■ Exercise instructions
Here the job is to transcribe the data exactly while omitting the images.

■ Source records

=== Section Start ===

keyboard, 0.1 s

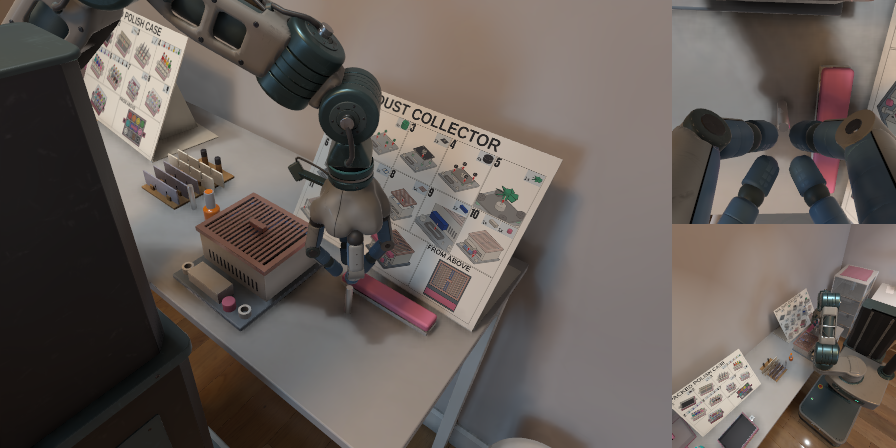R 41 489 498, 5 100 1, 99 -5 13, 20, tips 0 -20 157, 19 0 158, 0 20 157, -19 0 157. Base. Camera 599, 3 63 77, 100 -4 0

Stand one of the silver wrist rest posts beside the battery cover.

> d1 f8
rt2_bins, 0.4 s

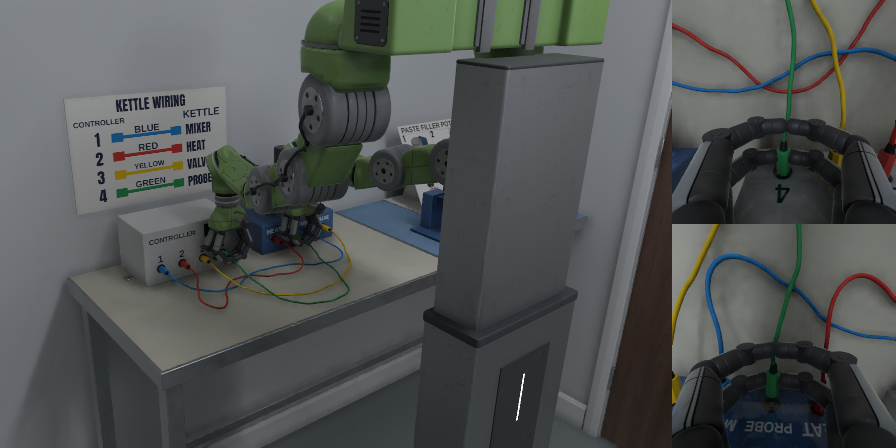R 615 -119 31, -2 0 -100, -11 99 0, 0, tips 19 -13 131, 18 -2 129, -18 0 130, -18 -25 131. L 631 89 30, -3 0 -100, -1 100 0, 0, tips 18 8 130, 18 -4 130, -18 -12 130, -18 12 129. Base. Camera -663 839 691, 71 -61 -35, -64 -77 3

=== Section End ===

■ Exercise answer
keyboard, 0.1 s

R 41 489 498, 5 100 1, 99 -5 13, 20, tips 0 -20 157, 19 0 158, 0 20 157, -19 0 157. Base. Camera 599, 3 63 77, 100 -4 0

Stand one of the silver wrist rest posts beside the battery cover.

> d1 f8
rt2_bins, 0.4 s

R 615 -119 31, -2 0 -100, -11 99 0, 0, tips 19 -13 131, 18 -2 129, -18 0 130, -18 -25 131. L 631 89 30, -3 0 -100, -1 100 0, 0, tips 18 8 130, 18 -4 130, -18 -12 130, -18 12 129. Base. Camera -663 839 691, 71 -61 -35, -64 -77 3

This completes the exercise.